Tal vez Auden dependiera menos de Wilson de lo que pretendía. Tal vez Wilson soportara las atrabiliarias tiradas de Auden por algo más que el culto al dueño del oficio y de la magia poéticos: por amistad a un viejo camarada. El caso es que por años buena parte de su vida afectiva de viejos partía de sus borracheras en restaurantes y bares de hotel en Nueva York. Auden presumía de nunca sufrir una cruda; a Wilson —la dura carga entera del hombre responsable sobre sus hombros— no le fueron ahorradas, sobre todo después de los cincuenta años.

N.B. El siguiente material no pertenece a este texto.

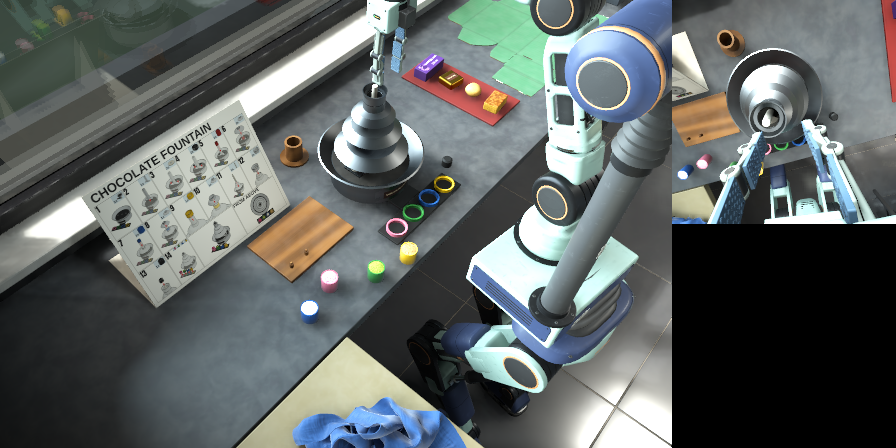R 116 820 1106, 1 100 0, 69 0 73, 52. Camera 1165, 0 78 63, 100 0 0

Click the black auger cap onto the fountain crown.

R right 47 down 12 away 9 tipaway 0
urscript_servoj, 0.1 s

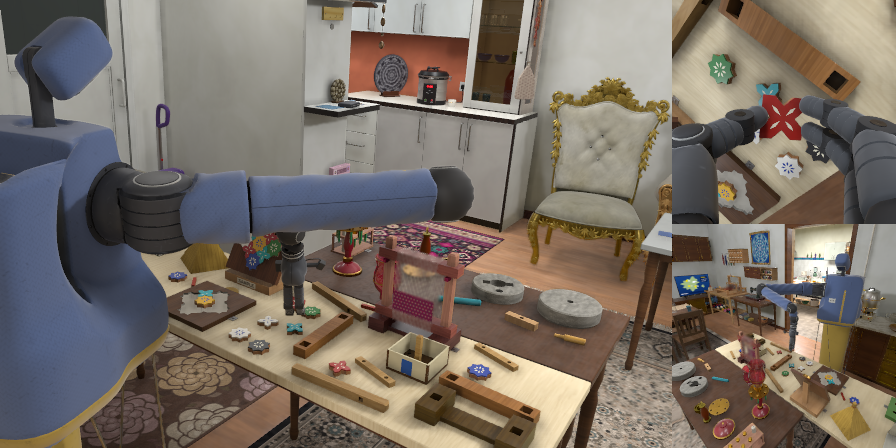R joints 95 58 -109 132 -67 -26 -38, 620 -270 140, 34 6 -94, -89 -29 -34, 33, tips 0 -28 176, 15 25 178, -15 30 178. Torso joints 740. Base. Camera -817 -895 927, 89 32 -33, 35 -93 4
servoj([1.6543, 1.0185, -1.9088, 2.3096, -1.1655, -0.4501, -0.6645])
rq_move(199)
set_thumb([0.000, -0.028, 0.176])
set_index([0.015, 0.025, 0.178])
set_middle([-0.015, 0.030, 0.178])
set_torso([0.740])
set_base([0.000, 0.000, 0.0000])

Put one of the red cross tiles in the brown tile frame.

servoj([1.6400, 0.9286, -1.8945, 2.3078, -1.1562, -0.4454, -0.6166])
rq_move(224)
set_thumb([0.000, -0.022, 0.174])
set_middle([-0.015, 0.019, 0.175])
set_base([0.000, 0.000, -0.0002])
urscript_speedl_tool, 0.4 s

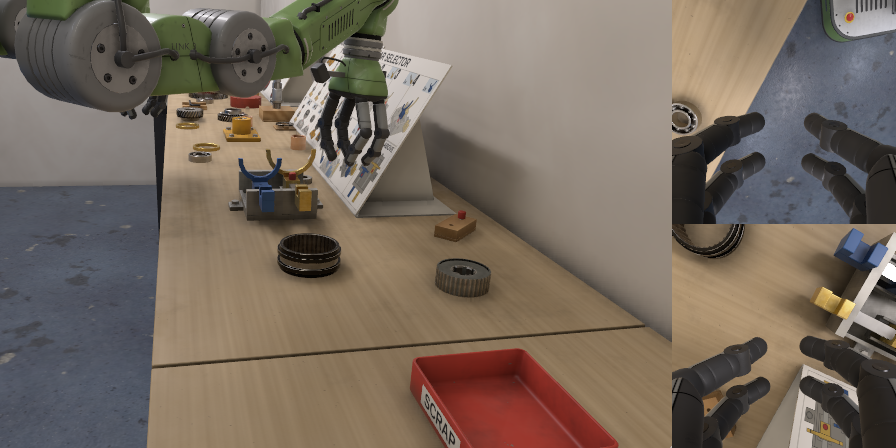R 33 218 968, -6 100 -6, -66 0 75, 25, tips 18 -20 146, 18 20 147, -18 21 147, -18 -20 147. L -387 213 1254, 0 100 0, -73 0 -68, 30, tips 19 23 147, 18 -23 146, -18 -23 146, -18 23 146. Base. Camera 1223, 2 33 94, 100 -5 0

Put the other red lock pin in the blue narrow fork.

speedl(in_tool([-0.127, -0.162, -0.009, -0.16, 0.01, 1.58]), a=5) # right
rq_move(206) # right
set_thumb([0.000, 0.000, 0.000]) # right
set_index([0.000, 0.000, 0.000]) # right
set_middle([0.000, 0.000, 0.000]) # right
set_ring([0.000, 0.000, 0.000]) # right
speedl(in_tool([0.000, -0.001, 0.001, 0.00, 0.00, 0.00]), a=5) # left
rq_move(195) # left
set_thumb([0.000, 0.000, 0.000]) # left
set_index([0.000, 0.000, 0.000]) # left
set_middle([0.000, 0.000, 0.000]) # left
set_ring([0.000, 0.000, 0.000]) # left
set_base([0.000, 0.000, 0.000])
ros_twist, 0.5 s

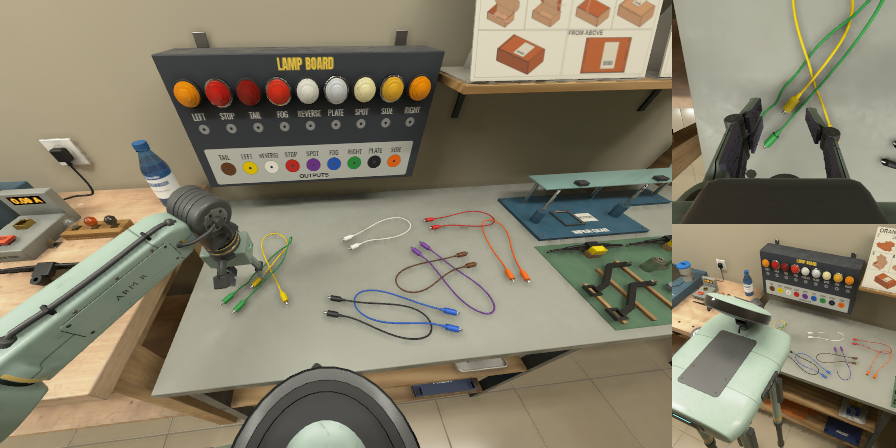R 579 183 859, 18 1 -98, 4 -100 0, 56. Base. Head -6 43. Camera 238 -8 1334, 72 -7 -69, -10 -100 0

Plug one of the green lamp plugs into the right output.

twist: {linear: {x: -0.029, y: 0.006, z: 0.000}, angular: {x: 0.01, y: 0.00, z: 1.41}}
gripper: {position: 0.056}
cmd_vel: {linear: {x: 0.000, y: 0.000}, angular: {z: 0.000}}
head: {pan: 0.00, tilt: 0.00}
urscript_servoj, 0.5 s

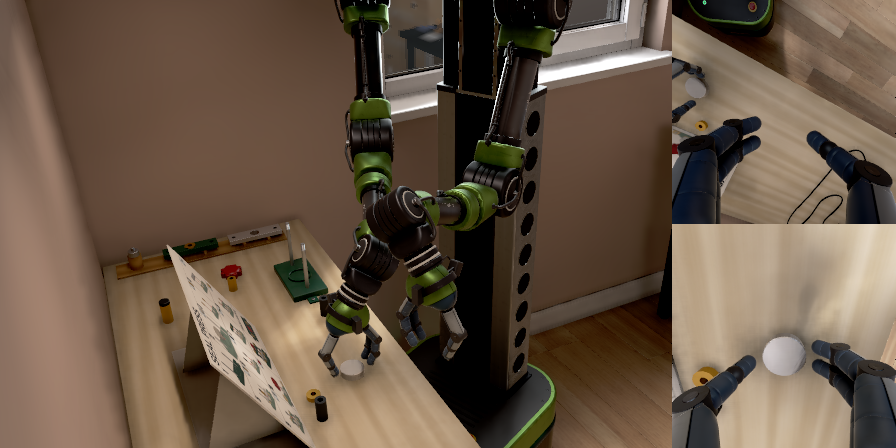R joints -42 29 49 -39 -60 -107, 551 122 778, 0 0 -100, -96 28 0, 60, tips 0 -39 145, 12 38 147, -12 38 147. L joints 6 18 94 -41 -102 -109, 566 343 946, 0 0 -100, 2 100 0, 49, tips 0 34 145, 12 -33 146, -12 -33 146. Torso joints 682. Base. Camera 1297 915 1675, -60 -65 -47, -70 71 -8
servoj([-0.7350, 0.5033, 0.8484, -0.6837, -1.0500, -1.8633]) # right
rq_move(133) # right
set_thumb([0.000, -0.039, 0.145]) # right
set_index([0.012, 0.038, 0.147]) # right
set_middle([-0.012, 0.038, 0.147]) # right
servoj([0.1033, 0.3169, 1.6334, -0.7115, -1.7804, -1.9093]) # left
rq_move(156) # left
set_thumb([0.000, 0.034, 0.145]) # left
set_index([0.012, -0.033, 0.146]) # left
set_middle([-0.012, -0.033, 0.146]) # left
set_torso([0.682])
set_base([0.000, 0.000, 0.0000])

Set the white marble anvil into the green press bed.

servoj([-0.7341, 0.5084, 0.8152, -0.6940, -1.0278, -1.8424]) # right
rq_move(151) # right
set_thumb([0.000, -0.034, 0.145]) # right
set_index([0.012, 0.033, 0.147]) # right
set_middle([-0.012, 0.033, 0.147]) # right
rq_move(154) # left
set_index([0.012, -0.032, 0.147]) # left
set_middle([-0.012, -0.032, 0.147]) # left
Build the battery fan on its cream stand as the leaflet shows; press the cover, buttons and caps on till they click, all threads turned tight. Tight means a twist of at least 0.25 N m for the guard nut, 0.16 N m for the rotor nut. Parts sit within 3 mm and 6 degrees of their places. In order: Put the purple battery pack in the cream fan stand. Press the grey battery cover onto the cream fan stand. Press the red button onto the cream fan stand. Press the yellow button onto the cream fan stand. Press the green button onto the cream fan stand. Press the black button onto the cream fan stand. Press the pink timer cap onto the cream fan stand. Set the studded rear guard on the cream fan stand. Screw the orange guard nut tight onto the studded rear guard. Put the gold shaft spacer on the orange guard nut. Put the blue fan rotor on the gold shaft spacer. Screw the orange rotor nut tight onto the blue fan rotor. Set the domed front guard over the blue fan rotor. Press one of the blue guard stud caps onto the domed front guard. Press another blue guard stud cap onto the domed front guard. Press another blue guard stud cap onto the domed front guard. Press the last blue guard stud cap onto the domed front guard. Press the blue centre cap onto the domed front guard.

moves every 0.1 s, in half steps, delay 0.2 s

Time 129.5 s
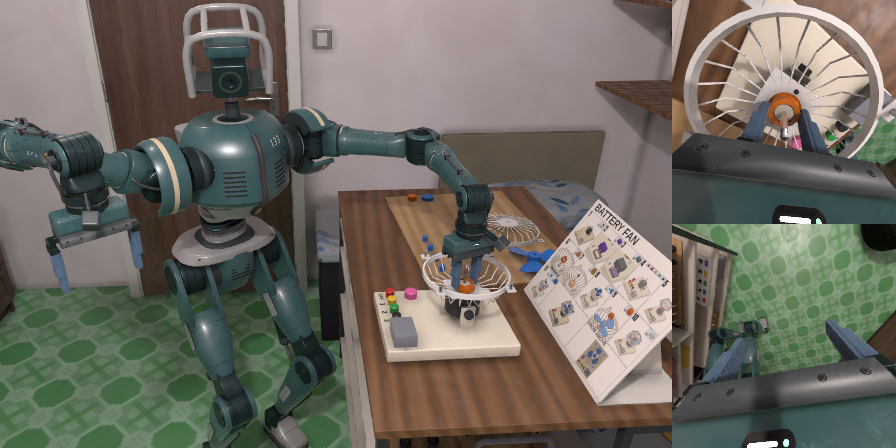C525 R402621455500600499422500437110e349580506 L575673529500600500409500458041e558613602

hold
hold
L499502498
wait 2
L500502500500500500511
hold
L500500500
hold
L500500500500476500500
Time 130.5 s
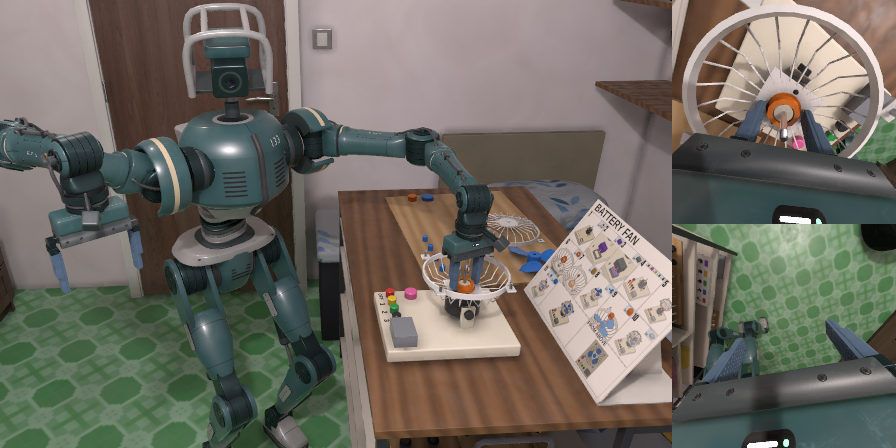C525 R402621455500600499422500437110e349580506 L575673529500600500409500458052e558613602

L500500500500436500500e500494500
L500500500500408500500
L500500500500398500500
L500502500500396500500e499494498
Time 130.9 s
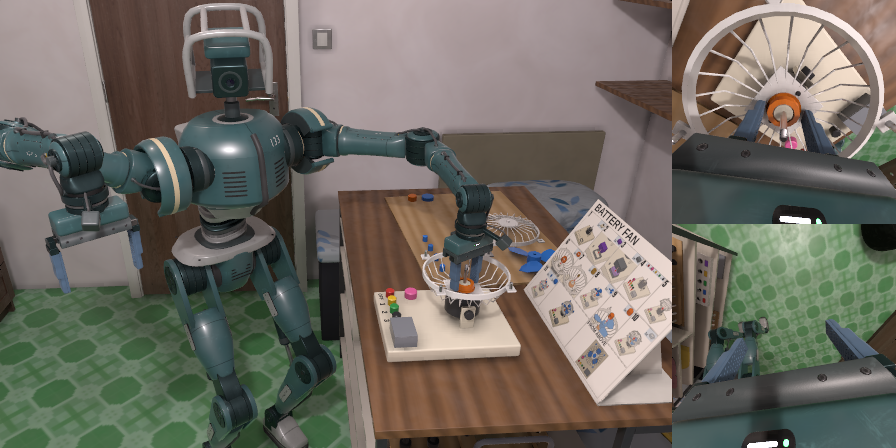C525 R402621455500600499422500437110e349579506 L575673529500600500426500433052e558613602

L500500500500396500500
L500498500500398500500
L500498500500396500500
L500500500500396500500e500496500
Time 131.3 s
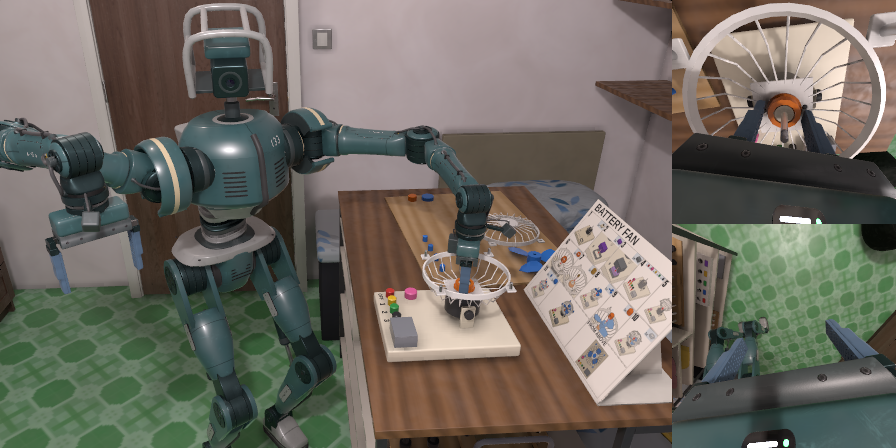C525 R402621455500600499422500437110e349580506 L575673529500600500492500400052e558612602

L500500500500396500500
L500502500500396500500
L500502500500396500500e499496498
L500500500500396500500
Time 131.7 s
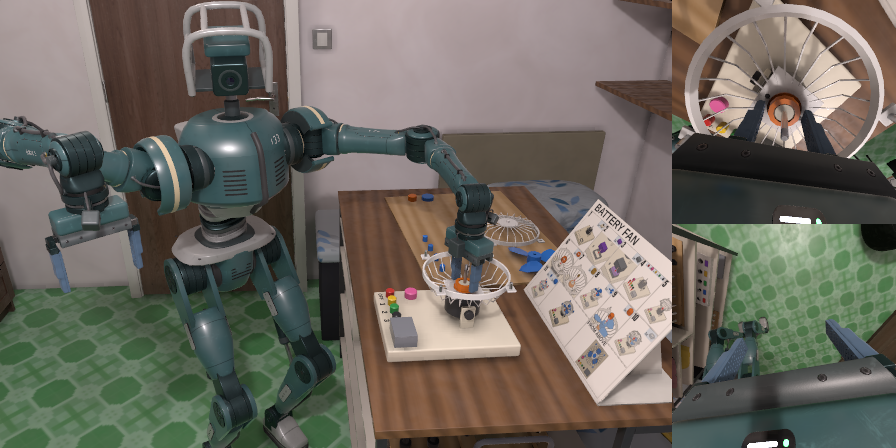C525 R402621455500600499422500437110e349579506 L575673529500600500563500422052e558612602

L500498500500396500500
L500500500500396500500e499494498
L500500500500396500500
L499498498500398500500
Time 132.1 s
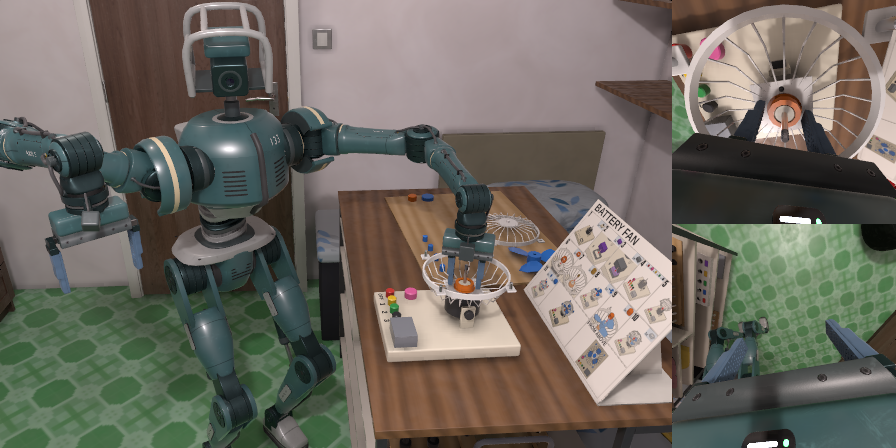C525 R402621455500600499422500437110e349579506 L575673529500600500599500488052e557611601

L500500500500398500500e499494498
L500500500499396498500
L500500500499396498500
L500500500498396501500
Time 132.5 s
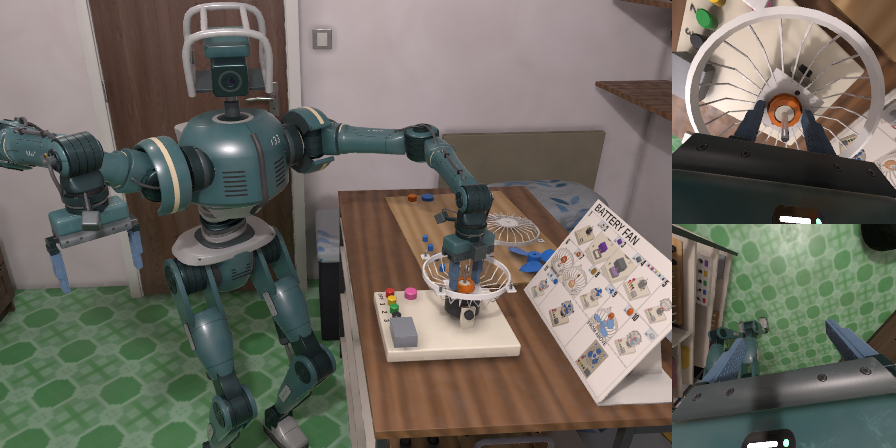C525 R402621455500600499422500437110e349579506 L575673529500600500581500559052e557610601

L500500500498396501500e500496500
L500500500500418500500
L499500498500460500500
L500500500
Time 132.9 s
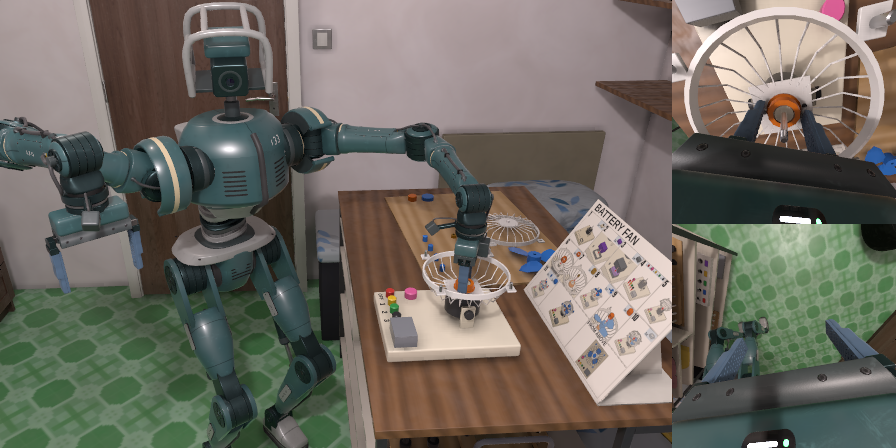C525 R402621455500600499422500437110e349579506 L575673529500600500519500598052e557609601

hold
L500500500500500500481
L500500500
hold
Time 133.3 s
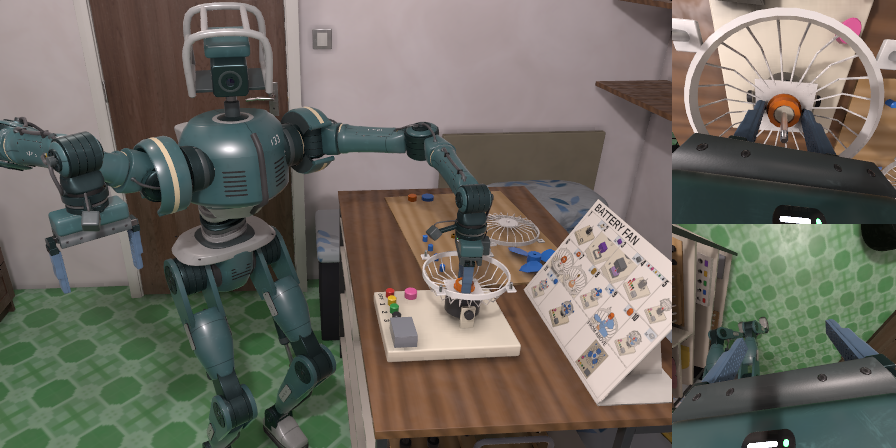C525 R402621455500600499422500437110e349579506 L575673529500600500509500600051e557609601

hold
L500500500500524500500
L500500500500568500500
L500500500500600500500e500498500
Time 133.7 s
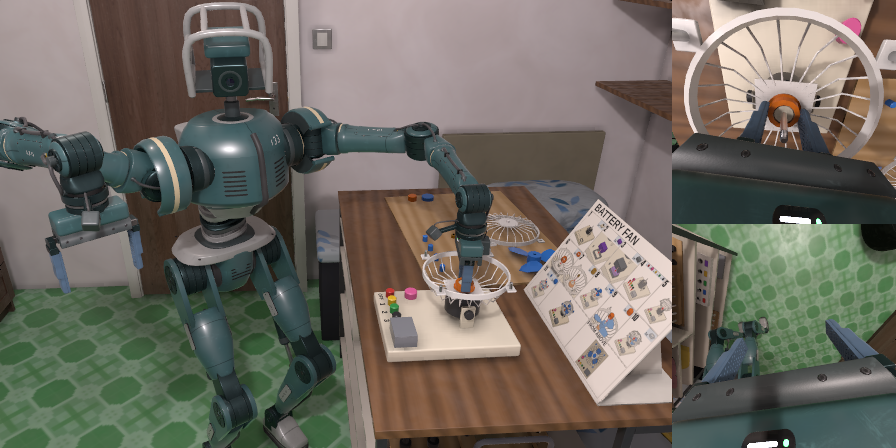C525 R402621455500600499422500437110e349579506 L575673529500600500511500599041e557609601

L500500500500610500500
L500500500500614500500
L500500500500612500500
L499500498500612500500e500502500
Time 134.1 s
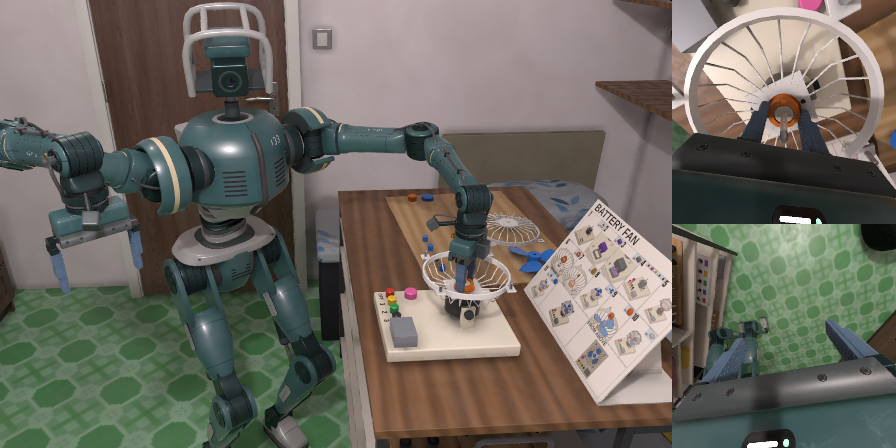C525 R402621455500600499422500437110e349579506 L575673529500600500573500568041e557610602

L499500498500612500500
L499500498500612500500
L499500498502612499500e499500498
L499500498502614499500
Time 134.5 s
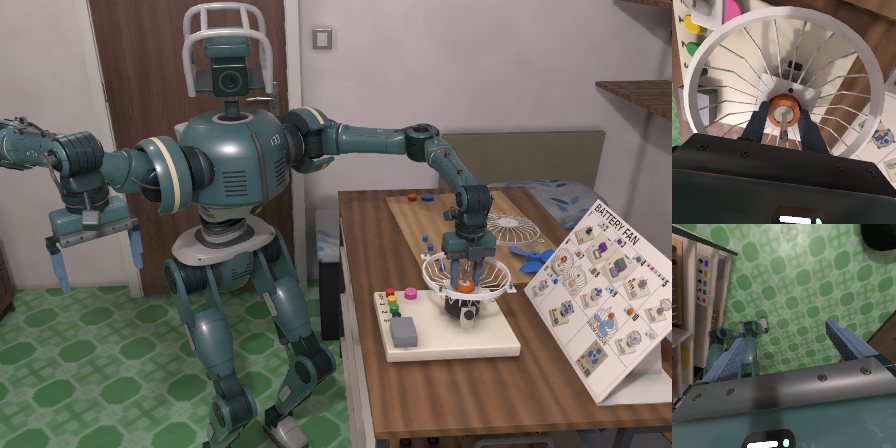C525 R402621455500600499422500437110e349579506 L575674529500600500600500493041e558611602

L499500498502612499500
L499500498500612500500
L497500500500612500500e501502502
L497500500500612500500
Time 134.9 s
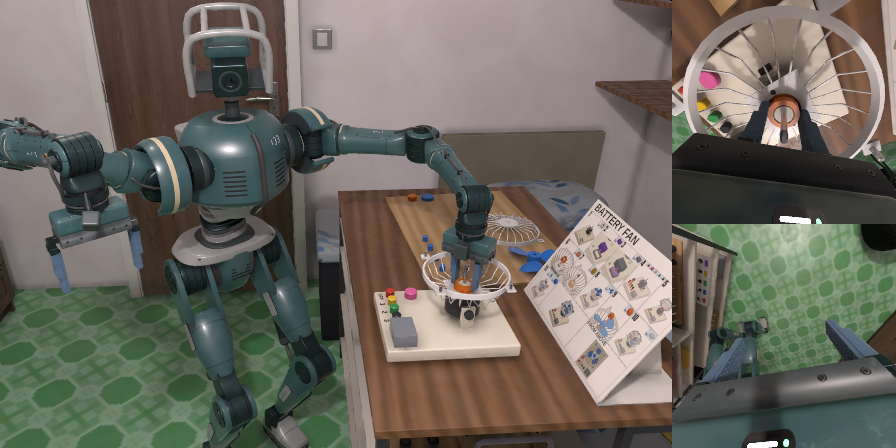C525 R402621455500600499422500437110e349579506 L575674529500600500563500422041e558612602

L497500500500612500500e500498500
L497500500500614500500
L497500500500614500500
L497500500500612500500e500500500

Pero el bebedor irresponsable tenía un truco infalible contra su responsable amigo: la mezcla de excentricidad con puntualidad británica: se permitía casi todo, menos contravenir las órdenes de su reloj. Wilson lo anota con amargura. Protegido por su excentricidad, Auden llegaba al restaurante y sin más pedía una botella de vino, a cualquier hora; Wilson, más ritual (y mejor gustador del alcohol, desde luego), pedía aperitivos, luego el vino, y se demoraba en los whiskies, los coñacs y los digestivos, y no tenía para cuándo parar. Cerca de las nueve, Auden decidía que era tiempo de dormir y que ningún hombre civilizado podía seguir despierto después de las nueve. La escena concluía con un Wilson más que servido, interrumpido y abandonado en su alta borrachera, pidiendo un taxi a su hotel, donde abriría —otra vez, en su alta edad— el servibar y recordaría versos y amores hasta el amanecer; y un Auden triunfador, que había dosificado y jugueteado sus copitas de simple vino y todavía podía hacerse el sobrio. Rumbo a su casa (por la que jamás pasaba una escoba) Auden ya iba preparando el somnífero que le cortaría por arte de magia la borrachera y la cruda (a eso lo llamaba the chemical life).